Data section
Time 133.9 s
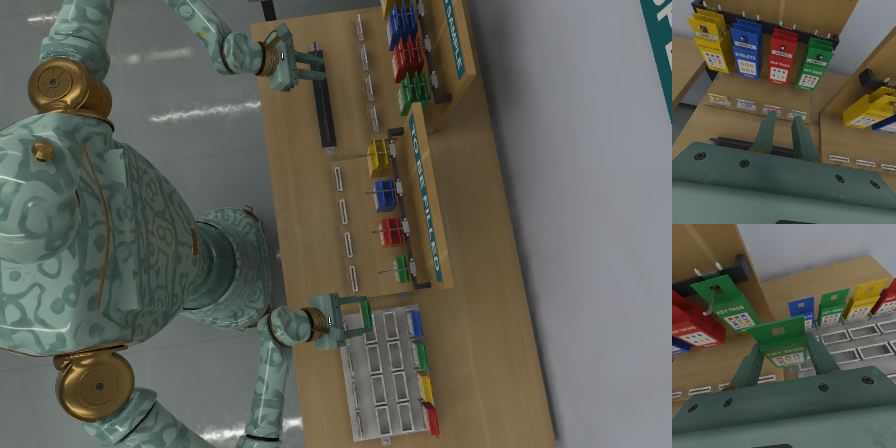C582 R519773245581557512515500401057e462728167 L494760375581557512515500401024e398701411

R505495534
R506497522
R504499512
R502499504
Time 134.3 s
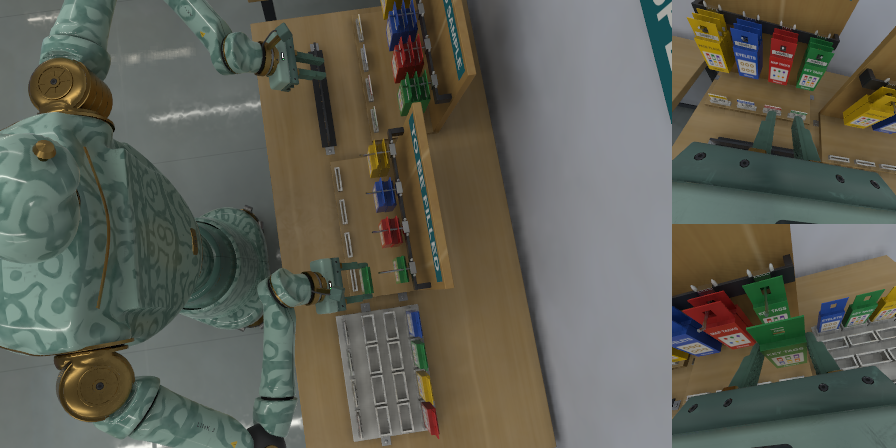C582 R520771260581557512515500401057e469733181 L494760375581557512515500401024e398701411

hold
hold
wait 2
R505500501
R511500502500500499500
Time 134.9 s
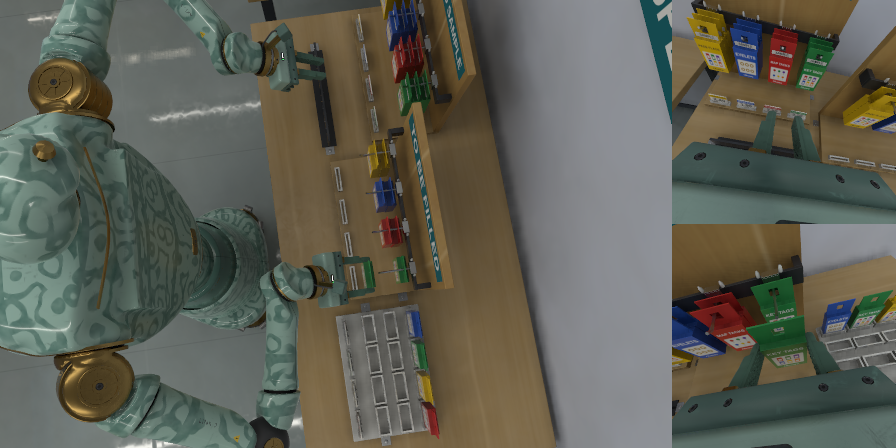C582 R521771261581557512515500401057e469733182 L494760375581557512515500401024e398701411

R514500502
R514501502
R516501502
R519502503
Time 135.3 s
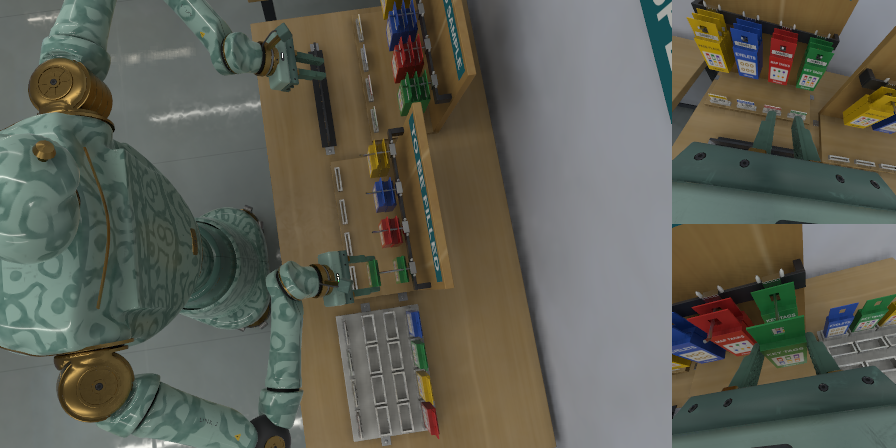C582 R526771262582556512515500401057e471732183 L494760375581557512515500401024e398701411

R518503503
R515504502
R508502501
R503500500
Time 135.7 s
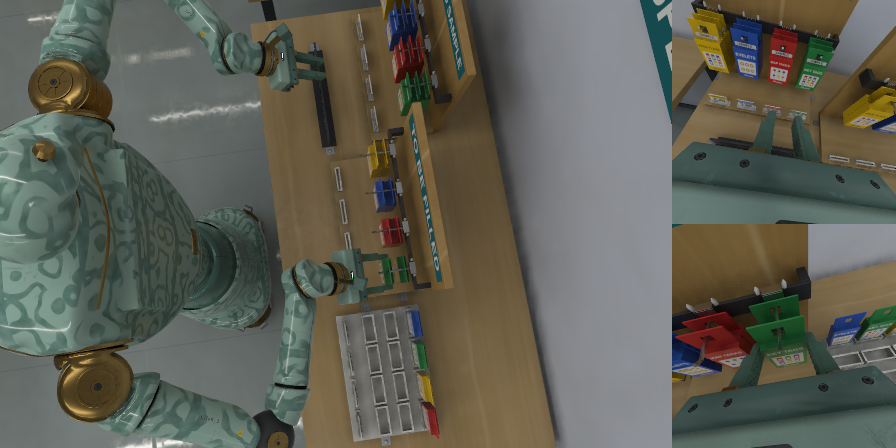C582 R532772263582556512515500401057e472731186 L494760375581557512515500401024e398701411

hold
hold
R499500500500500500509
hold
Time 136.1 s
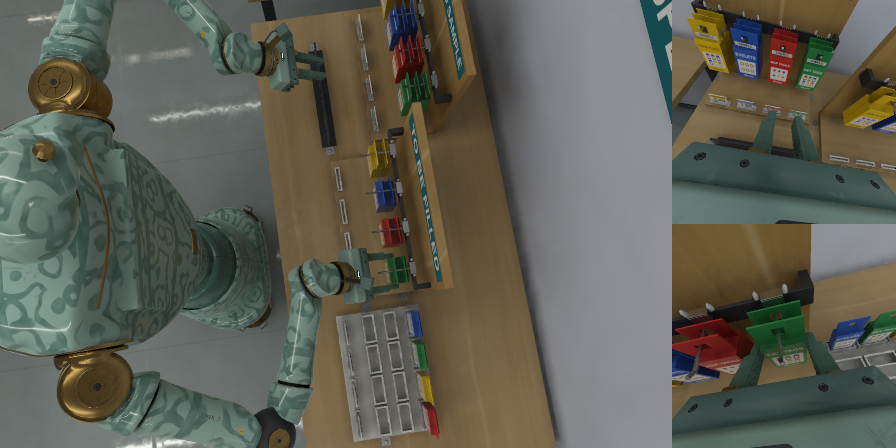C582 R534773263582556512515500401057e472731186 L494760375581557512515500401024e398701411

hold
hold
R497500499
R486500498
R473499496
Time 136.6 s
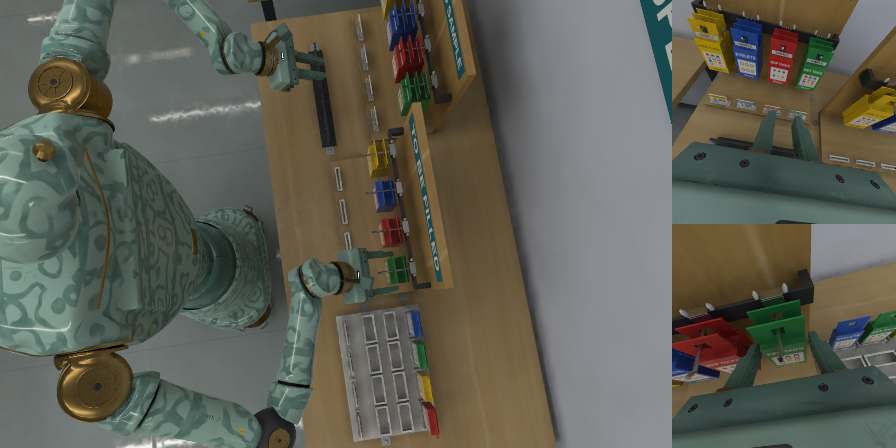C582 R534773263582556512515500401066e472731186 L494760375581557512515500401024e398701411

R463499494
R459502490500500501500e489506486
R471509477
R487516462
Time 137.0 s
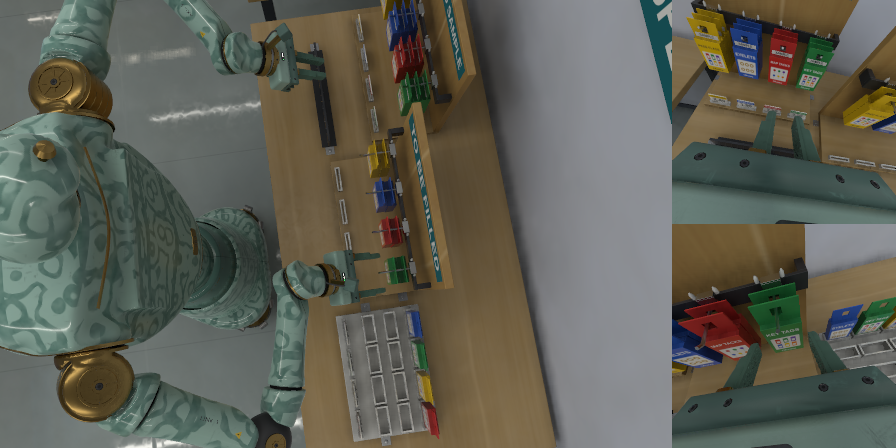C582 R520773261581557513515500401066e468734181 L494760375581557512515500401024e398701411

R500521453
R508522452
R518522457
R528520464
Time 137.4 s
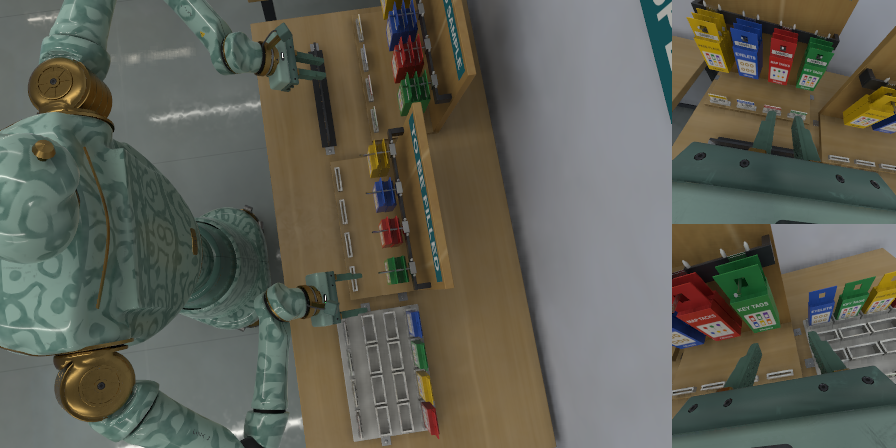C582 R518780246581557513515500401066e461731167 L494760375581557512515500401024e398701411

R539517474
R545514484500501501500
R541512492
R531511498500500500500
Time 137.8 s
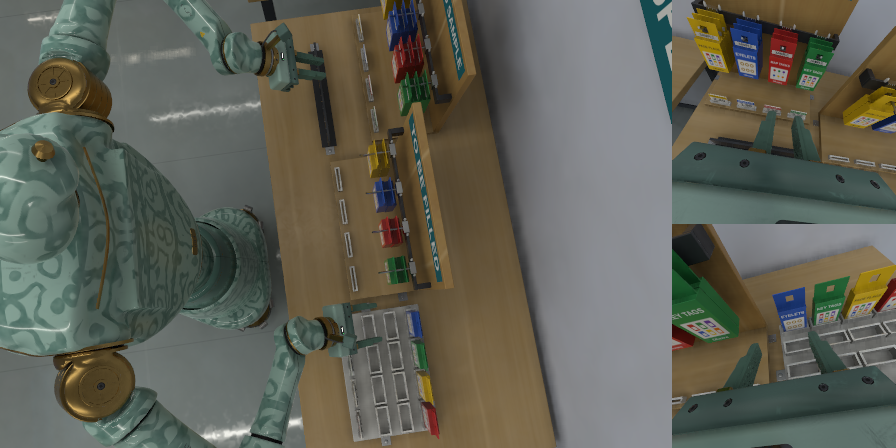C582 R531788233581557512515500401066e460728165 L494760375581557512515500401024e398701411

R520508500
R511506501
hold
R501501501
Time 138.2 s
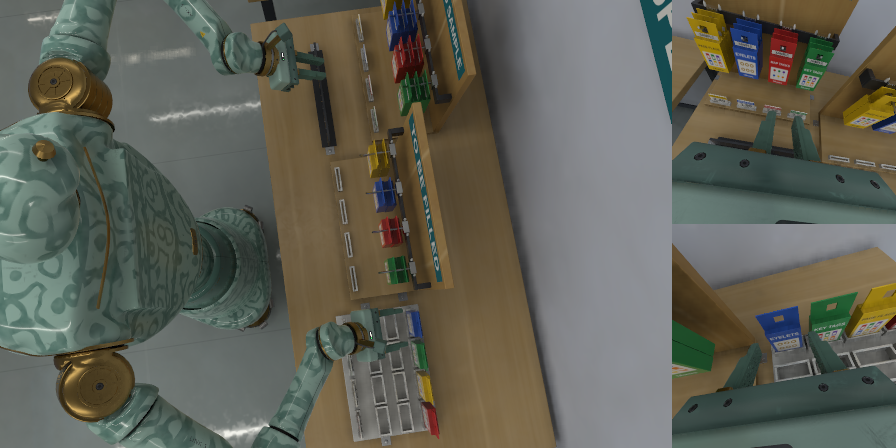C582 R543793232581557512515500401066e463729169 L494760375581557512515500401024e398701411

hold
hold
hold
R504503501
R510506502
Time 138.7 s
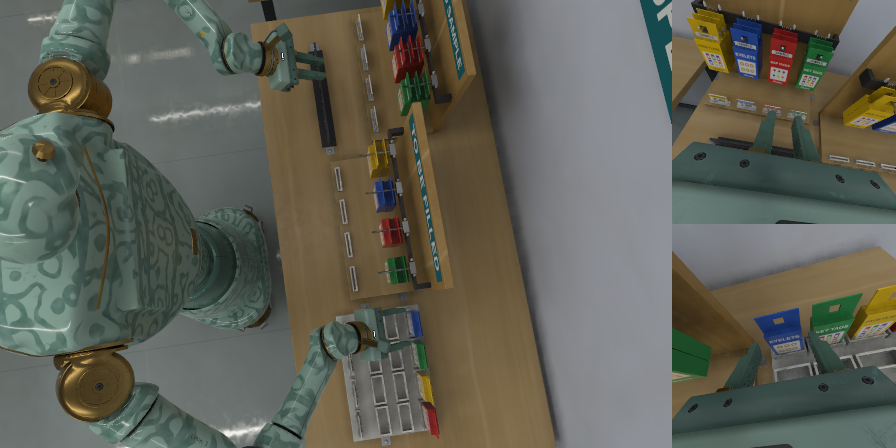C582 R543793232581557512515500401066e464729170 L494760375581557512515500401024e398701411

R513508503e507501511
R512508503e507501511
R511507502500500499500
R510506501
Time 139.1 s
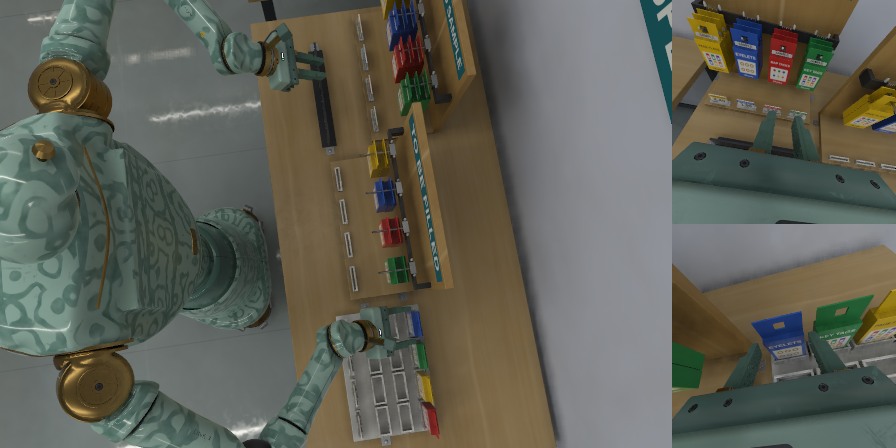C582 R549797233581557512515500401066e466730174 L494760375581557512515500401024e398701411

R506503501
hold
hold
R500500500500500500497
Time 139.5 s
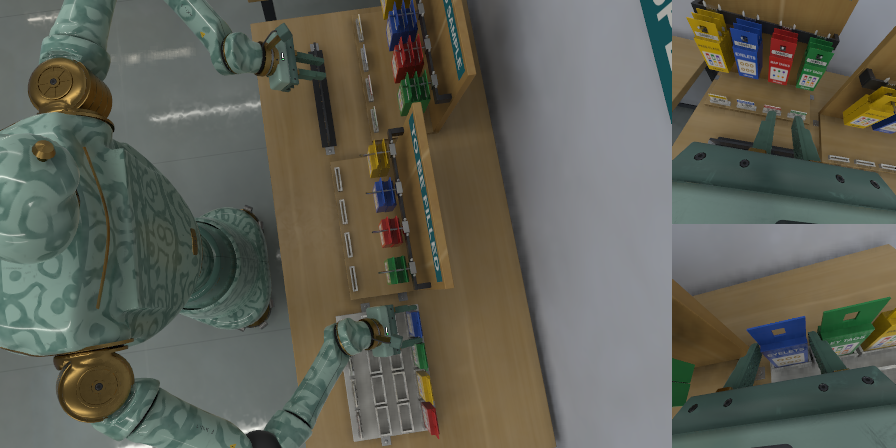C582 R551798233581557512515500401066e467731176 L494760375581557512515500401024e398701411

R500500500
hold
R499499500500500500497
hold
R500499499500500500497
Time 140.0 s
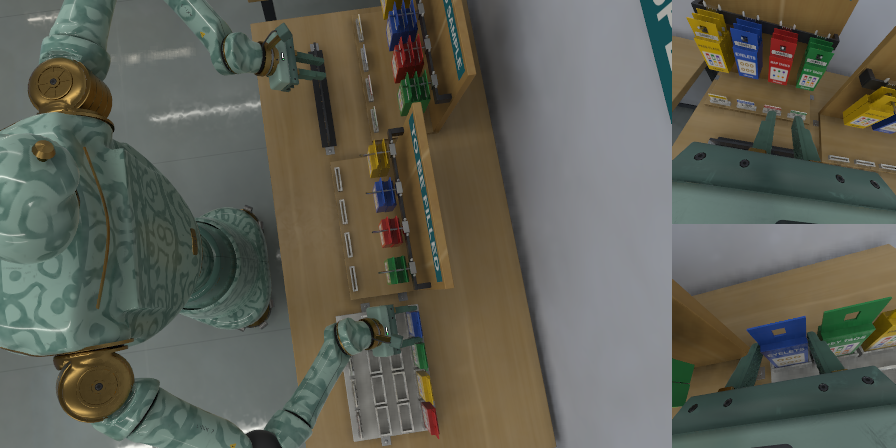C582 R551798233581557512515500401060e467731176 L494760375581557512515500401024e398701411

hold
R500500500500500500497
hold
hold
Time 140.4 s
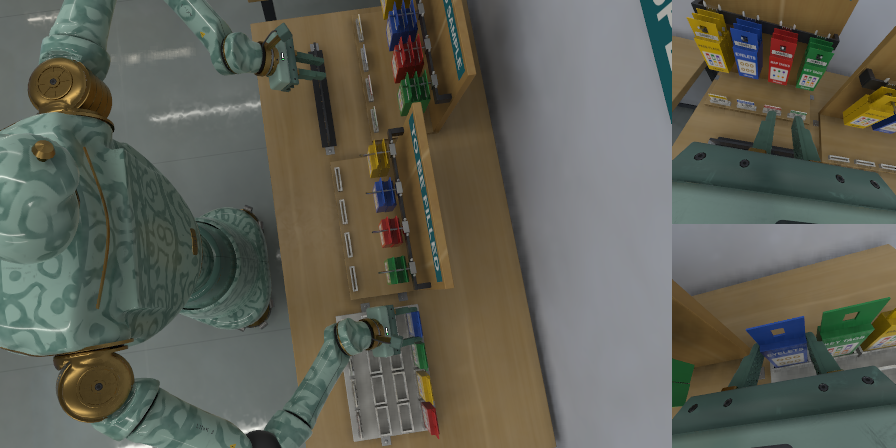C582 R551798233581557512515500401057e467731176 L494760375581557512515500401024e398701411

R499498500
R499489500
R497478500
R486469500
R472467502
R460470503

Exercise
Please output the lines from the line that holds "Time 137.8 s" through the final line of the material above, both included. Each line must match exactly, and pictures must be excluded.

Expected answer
Time 137.8 s
C582 R531788233581557512515500401066e460728165 L494760375581557512515500401024e398701411

R520508500
R511506501
hold
R501501501
Time 138.2 s
C582 R543793232581557512515500401066e463729169 L494760375581557512515500401024e398701411

hold
hold
hold
R504503501
R510506502
Time 138.7 s
C582 R543793232581557512515500401066e464729170 L494760375581557512515500401024e398701411

R513508503e507501511
R512508503e507501511
R511507502500500499500
R510506501
Time 139.1 s
C582 R549797233581557512515500401066e466730174 L494760375581557512515500401024e398701411

R506503501
hold
hold
R500500500500500500497
Time 139.5 s
C582 R551798233581557512515500401066e467731176 L494760375581557512515500401024e398701411

R500500500
hold
R499499500500500500497
hold
R500499499500500500497
Time 140.0 s
C582 R551798233581557512515500401060e467731176 L494760375581557512515500401024e398701411

hold
R500500500500500500497
hold
hold
Time 140.4 s
C582 R551798233581557512515500401057e467731176 L494760375581557512515500401024e398701411

R499498500
R499489500
R497478500
R486469500
R472467502
R460470503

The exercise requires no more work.